Rafe reached out with his mind and almost recoiled.  He’d grown up on a world that he was starting to understand was a very old world, slowly dying beneath an unforgiving, harsh sun.  This world was so much younger and more active, and when he reached for living rock he didn’t have to drive forcefully down hunting for narrow veins of it.  It felt like it was sitting just below the surface of the world, huge and unquenchable, a roaring force that was just waiting for direction.  He couldn’t believe that people in this world could be so blind to it.  He reached out again, just touching the surface of the fire with his mind, feeling its rage and inchoate anger.  It burned and bubbled and yearned to be free.  There were difference in it as well, that he tended to think of as flavours for want of a better word.  There was, in some way he was still trying to understand, different kinds of fire present in this world, and he suspected that isolating them might prove interesting.
“Rafe?”  The woman who spoke was white-haired and wrinkled, shorter than him and leaned on a stick.  He had been told that she was powerful, but as far as he could tell she couldn’t feel the fires beneath the earth’s surface at all.  When he’d tried reaching for the wind was found the roaring, howling madness that existed in the atmosphere here he’d seen a reaction from her, and he suspected that she was some kind of weather specialist.  He tried not to think too badly of her for that.  “Rafe, can you find anything?  Do you think you can do your… magic here?”  The hesitation before she said magic annoyed him, it was as though she didn’t believe him.
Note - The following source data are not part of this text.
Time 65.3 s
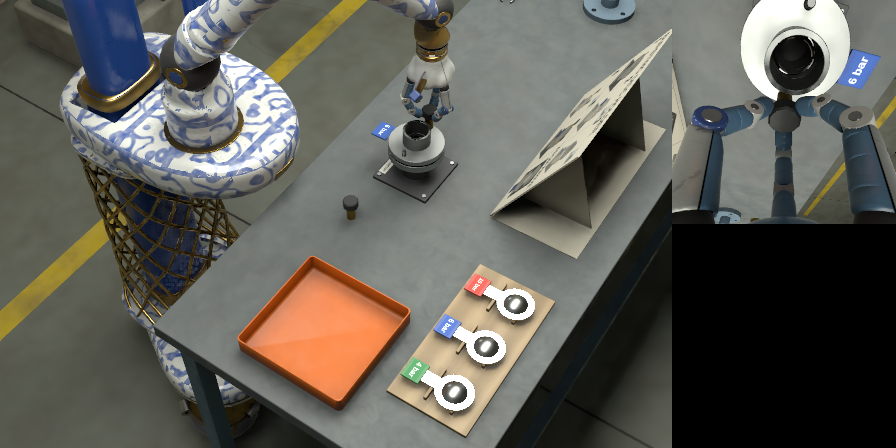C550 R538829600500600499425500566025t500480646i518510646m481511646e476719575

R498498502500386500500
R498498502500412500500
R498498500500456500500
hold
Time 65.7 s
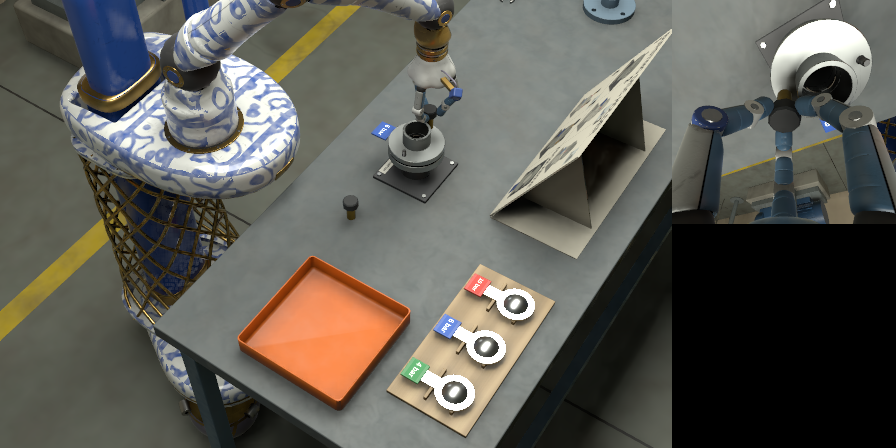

He picked the fire and let it find a path through him, burning along his muscles and through his veins, suffusing and infusing him with its energy, and he felt tiredness burn away, toxins evaporate and a healthy glow form around him.  He opened his hands, letting the fire rush into his fingertips, and shaped it as it let loose.  Only then did he really realise how much of it there was.  Though he’d cast this spell hundreds of times before, he expected it to produce a ball of fire that would fit in the palm of his hand and illuminate the inside of a goatskin tent.  This time he produced a ball of fire twelve feet in diameter that filled the room, forcing the audience to press themselves against the walls.  The heat it gave off was like the desert at noon, and it was so bright that he could see it even through his thin, horny eyelids.
He dropped the spell, feeling the fire subside, and the ball of flame persisted for seconds, so long that he worried that it had taken on an independent existence.  Then it winked out and air rushed into the room to fill where it had been, rustling cloaks and dresses and providing a welcome cool breeze.
The woman with white hair was lying on the floor.  Her stick was a line of ash on the floor and she appeared sunburned.  As two of the younger women gasped and then rushed over to her, she levered herself up onto an arm and looked at him, meeting his gaze.
“That was impressive,” she said, “but I don’t think it’s what you intended.  You will need to learn control.”
Rafe nodded.  He knew that for a fact.

“But it was only fire,” she said.  “There are many other aspects of magic as well.”  She waved one of the girls out of the way because she was blocking the white-haired woman’s view of Rafe.  “I would like Lord Despeke to show you an aspect, I think.”